地球温暖化による海水温の上昇や水質汚染などの影響で、沖縄のサンゴは危機的状況に瀕しています。

サンゴが減ることで世界中の漁獲量が減少するなど、海の生態系への影響は世界規模に広がっています。



この問題を解決しようと那覇市の企業が始めたのは、「ICTを活用してサンゴを陸上で育てる」というユニークな取り組みです。

▽サンクスラボ 米澤優希さん
「私達サンクスラボは、サンゴの陸上養殖に取り組んでおります。オフィスの中に水槽を用意して、その水槽1つひとつを自然の環境に近づけ、人工海水環境下の中でサンゴを育てています」

ITや障がい者就労支援事業を展開する企業「サンクスラボ」が取り組むのは、「里海珊瑚プロジェクト」。サンゴを養殖し、故郷の海に返す活動です。

陸上養殖に取り組む「サンクスラボ」

現在、オフィスでは約60台の水槽で2000株のサンゴを育ています。その生育方法はー

▽サンクスラボ 米澤優希さん
「例えば光や水質といったところをデジタルツールを使って管理をしております。光は水槽という環境でサンゴを育てるという上ではとても重要。サンゴの生活リズムを狂わせないというところがとても大事な要素になっています」

サンクスラボ 米澤優希さん

ITを活用して水槽の状況を“見える化”。そのデータをもとに、就労支援の利用者が水槽管理や清掃を行います

▽女性従業員は…
「サンゴに関する知識も増えるんですけど、愛着もすごく湧くので楽しいです」

「身近にあるはずのサンゴがこんなにいろいろ、1個1個も全部種類が違っていたり。環境問題とかに意識が向いてくる」

豊かな海を目指す「里海珊瑚プロジェクトは」今年4月、自治体や漁協の協力を得て、サンゴの苗を採取した豊見城市の沖合で植えつけ作業が行われました。

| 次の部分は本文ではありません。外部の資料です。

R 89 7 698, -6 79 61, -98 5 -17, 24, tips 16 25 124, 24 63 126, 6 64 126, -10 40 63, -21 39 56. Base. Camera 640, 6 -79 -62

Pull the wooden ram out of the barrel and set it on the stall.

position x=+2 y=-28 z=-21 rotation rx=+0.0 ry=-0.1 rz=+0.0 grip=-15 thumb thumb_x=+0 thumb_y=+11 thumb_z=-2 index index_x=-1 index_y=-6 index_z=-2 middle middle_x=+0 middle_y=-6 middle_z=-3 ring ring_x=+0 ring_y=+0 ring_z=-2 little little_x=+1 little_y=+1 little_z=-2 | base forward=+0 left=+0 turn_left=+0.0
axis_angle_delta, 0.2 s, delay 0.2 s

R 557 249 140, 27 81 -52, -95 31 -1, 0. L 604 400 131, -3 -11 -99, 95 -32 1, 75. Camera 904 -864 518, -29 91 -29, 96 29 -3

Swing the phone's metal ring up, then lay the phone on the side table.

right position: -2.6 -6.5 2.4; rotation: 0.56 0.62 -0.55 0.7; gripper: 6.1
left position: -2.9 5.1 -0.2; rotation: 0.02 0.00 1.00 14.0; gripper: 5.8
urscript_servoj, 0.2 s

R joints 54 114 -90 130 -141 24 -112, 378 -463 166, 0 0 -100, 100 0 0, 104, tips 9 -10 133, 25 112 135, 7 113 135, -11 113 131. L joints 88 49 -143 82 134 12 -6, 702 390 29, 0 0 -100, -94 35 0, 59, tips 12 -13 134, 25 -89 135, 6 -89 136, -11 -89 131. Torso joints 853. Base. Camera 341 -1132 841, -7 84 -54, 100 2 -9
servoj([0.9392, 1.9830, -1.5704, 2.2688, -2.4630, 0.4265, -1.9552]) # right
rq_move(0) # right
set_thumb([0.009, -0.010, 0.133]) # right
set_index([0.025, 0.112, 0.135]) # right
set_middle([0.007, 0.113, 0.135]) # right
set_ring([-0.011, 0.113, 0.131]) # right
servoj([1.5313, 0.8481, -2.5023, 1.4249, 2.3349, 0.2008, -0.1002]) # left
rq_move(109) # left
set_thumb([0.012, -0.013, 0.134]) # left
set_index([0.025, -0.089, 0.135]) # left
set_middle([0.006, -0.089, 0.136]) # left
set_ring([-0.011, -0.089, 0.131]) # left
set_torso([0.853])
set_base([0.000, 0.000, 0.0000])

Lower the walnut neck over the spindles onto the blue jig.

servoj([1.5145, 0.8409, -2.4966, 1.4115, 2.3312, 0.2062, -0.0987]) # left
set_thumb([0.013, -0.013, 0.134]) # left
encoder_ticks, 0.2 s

陸上養殖されたサンゴを植え付け(提供 サンクスラボ)



漁業関係者は、今後成長したサンゴがイカの産卵場所になるなど海洋資源の回復に期待を寄せています。

オフィス内の水槽で育つサンゴ



▽漁業関係者
「サンゴの取り組みをやることによって、海も綺麗になってそれで僕らが漁業として取っていく、イカ類が寄ってくる可能性があるってこと聞いたらどちらもいいかなと思った」

サンクスラボでは、子どもたちにこうしたサンゴの現状を知ってもらいたいと苗づくり体験なども行っています。

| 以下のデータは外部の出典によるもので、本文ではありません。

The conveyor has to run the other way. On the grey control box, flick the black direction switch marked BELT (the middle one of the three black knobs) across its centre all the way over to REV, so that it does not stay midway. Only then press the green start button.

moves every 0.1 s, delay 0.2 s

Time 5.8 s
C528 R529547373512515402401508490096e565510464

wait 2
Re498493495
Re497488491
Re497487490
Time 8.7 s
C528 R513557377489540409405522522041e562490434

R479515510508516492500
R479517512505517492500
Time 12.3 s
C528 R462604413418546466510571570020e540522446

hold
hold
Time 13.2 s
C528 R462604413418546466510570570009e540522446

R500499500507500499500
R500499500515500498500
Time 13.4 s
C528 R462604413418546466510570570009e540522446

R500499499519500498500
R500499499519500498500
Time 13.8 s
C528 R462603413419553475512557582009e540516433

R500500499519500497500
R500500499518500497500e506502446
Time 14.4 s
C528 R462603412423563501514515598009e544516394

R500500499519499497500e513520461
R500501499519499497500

ITと福祉を掛け合わせたサンゴの保全と就労支援の両立は、SDGsの目標につながっています。

サンゴを育てる従業員

SDGS<3> すべての人に健康と福祉を
SDGS<14> 海の豊かさを守ろう

▽サンクスラボ 米澤優希さん
「人工的なアシストを通して珊瑚の養殖というのを行っているんですけれども、そのアシストをより強化していくという点では大学や研究機関との連携も強めていけたら、と考えております。今後は多くの漁業関係とも同じようにパートナーシップを締結し、より多くの地でサンゴの保全事業を展開できたらいいなと」

オフィス育ちのサンゴを沖縄の海へ。豊かな環境を未来に残す取り組みが進んでいます。

サンクスラボでは今年5月、オフィスでサンゴの産卵にも成功しました。水槽でのサンゴの養殖で産卵に至る例は多くないことから、得られたデータを活用して次のチャレンジに繋げたいと意気込んでいます。